Pick up a carton of No Sugar Added ice cream or your favorite brand of sugar-free gum and take a gander at the ingredients. You may be surprised to find that they are sweetened or partially sweetened with substances whose names end in -ol, such as manitol, sorbitol or xylitol.
These are sugar alcohols—not as calorie dense as sugar, but not calorie-free like the sugar substitutes Equal® and Sweet and Low®. As with any sweetener on the market, from sugar to substitutes, you can choose to add sugar alcohols into your diet. To make sure that decision is the right one for you and your habits, here is a Sugar Alcohol Fact Sheet.
Sugar alcohols are a type of carbohydrate whose chemical structure resembles a cross between a sugar molecule and an alcohol molecule. Called polyols, they are either derived from plant products like fruits, or are synthesized in a lab.

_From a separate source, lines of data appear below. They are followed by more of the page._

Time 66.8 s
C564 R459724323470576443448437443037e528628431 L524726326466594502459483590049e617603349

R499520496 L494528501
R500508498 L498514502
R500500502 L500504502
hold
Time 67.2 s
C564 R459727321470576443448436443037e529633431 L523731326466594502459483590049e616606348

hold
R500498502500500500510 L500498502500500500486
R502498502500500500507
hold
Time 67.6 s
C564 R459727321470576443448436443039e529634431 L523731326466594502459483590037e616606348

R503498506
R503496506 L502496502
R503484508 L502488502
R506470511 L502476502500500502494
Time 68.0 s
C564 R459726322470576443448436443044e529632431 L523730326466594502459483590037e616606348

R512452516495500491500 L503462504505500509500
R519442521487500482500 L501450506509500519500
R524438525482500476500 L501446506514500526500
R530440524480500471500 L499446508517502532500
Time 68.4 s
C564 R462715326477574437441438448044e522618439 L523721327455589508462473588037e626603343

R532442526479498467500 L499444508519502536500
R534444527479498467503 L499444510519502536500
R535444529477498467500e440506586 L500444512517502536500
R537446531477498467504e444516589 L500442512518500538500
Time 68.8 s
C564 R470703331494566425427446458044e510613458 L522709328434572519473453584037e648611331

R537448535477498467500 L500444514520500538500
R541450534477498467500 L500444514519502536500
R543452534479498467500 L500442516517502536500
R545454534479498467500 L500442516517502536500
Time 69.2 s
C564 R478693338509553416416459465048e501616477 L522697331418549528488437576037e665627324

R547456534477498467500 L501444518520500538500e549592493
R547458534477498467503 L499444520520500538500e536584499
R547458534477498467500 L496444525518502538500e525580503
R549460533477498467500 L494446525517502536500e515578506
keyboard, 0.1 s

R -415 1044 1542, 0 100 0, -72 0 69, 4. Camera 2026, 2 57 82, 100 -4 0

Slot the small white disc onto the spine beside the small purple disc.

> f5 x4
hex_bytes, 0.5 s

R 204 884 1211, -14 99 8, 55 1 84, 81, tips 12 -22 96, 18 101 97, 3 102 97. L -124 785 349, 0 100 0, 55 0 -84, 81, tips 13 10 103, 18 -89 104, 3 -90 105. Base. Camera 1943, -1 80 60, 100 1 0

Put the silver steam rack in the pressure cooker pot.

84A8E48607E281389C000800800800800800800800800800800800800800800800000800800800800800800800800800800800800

They won’t get you intoxicated (they’re not that kind of alcohol), and they don’t pack as much of a punch as normal sugars (their power to raise blood glucose is only half that of sugar.)
Sugar alcohols contain two calories per gram compared to plain sugar’s four calories per gram.
On a food label, you can find sugar alcohols listed on both the ingredient panel and on the Nutrition Facts Panel under the sugar line.
If you are counting your carbohydrates as your meal planning method, you can subtract ½ of the sugar alcohol content from the Total Carbohydrate.
Here’s an example:
On this label, you can find the amount of countable carbohydrate by subtracting all of the grams of fiber and half the grams of sugar alcohol from the Total Carbohydrate listed. Here, that would be 9 grams (Total Carbohydrate) – 2 grams (Fiber) – 1.5 grams (1/2 of the sugar alcohol total) = 5.5 grams.
Sugar alcohols aren’t harmful, but consuming too much can sometimes have a rather unpleasant laxative side effect.
To use sugar or one of the substitutes is wholly a personal decision. Most of the foods containing sugar alcohols aren’t the things you’d find included in the daily plate. They are your extras, your treats, your desserts and snacks.
And remember – no matter how your treat is sweetened, make sure to account for the carbs!